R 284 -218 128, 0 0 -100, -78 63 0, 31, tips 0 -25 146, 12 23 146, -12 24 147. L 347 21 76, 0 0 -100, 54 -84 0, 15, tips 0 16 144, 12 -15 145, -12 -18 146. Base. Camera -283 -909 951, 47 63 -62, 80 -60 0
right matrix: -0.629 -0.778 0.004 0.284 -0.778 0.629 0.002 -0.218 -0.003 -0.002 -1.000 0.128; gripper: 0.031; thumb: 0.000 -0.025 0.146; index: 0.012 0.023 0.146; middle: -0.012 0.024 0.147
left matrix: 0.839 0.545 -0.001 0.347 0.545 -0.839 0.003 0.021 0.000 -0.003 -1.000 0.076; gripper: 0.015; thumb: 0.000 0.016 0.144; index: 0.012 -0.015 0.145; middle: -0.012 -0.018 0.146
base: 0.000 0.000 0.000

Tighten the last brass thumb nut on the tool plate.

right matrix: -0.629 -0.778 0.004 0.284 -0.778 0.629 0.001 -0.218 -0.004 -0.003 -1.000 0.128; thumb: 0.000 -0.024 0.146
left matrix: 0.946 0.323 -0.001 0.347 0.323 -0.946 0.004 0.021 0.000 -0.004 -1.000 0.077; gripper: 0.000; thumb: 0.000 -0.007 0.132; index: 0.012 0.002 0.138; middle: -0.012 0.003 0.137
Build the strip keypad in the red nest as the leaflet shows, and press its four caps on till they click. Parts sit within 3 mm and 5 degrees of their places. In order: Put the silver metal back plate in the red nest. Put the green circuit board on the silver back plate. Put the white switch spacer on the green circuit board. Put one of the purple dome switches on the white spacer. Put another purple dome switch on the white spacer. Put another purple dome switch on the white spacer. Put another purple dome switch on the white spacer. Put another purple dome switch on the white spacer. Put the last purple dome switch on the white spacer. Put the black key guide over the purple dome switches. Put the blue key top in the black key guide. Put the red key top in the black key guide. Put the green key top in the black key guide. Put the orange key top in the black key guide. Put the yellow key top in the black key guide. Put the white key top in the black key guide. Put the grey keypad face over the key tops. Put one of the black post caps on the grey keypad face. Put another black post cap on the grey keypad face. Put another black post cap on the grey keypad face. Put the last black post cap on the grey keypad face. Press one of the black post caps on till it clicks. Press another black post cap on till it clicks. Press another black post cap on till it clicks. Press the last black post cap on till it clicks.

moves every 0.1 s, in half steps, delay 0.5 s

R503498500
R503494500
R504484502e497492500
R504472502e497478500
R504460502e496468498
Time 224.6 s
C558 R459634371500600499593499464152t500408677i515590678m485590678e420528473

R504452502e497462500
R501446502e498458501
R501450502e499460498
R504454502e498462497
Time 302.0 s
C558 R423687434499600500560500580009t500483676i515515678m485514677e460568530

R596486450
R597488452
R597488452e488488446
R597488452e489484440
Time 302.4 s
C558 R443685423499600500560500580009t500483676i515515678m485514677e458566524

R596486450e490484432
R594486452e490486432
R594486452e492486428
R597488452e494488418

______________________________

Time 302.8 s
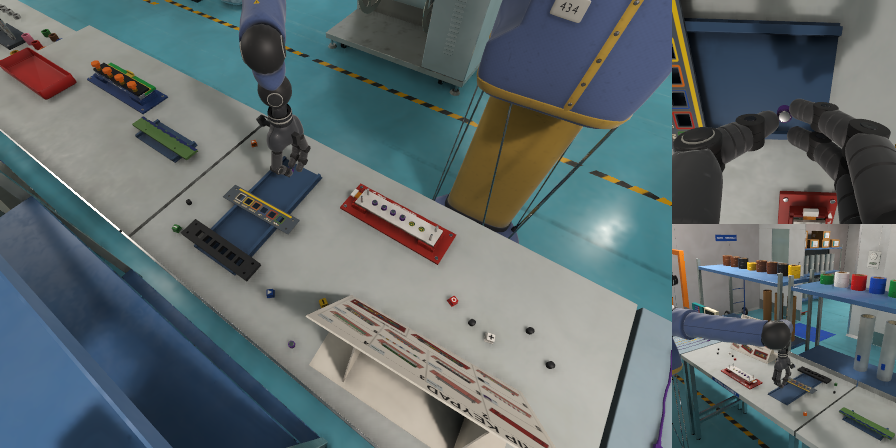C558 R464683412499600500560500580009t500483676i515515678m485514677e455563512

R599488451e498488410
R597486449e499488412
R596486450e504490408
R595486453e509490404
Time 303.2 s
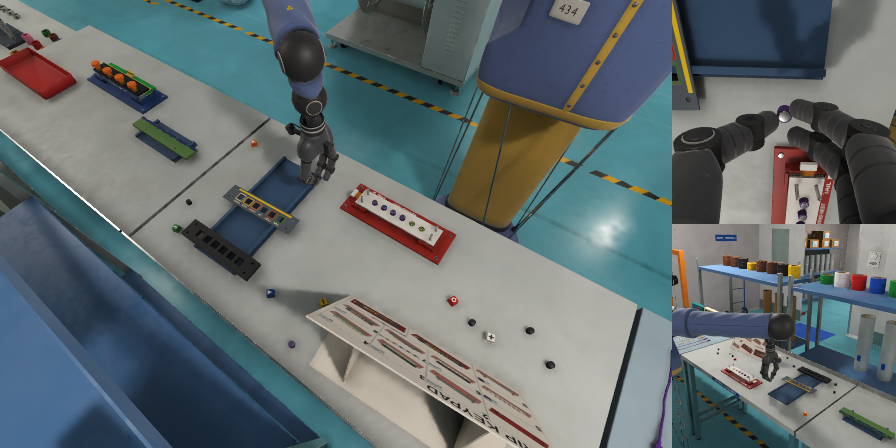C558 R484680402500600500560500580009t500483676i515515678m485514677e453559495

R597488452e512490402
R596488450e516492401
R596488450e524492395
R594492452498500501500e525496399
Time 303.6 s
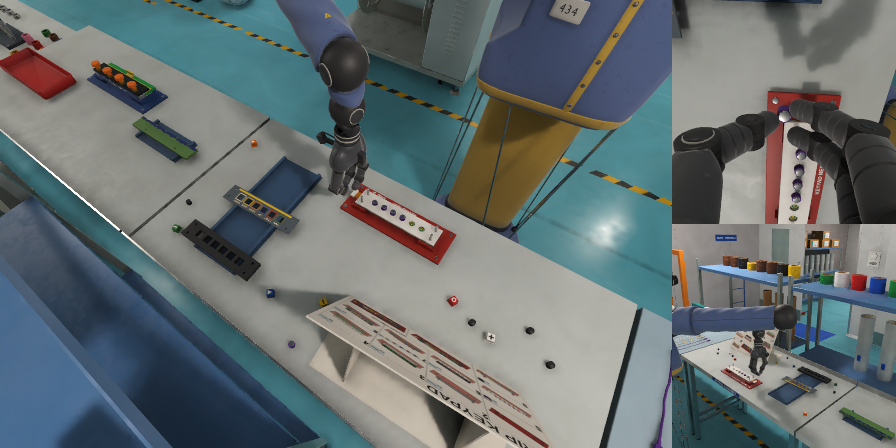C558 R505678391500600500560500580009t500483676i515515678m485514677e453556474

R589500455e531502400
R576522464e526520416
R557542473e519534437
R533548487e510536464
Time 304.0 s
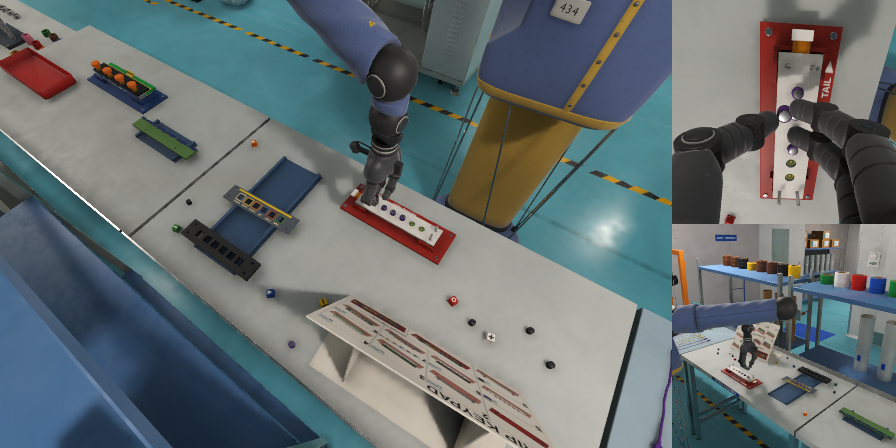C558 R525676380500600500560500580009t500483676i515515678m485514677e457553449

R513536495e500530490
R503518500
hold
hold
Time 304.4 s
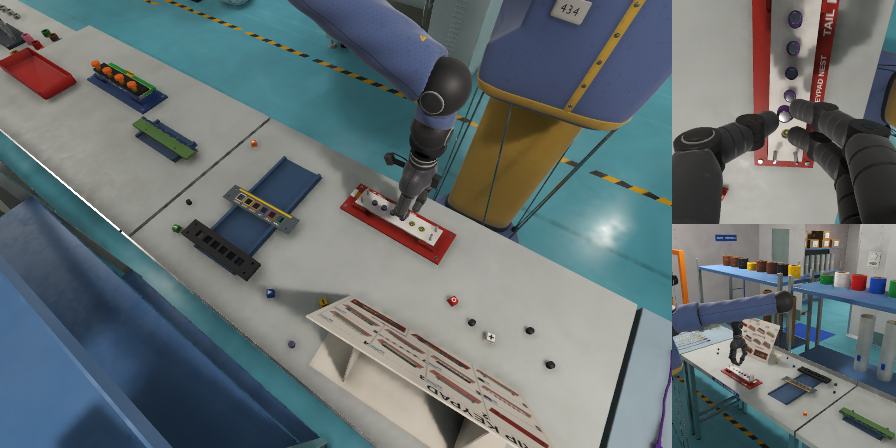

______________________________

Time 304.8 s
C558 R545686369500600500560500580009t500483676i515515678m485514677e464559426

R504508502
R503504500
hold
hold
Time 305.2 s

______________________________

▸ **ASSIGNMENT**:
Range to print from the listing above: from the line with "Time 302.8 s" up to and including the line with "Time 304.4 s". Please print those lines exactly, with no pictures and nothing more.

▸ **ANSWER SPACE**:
Time 302.8 s
C558 R464683412499600500560500580009t500483676i515515678m485514677e455563512

R599488451e498488410
R597486449e499488412
R596486450e504490408
R595486453e509490404
Time 303.2 s
C558 R484680402500600500560500580009t500483676i515515678m485514677e453559495

R597488452e512490402
R596488450e516492401
R596488450e524492395
R594492452498500501500e525496399
Time 303.6 s
C558 R505678391500600500560500580009t500483676i515515678m485514677e453556474

R589500455e531502400
R576522464e526520416
R557542473e519534437
R533548487e510536464
Time 304.0 s
C558 R525676380500600500560500580009t500483676i515515678m485514677e457553449

R513536495e500530490
R503518500
hold
hold
Time 304.4 s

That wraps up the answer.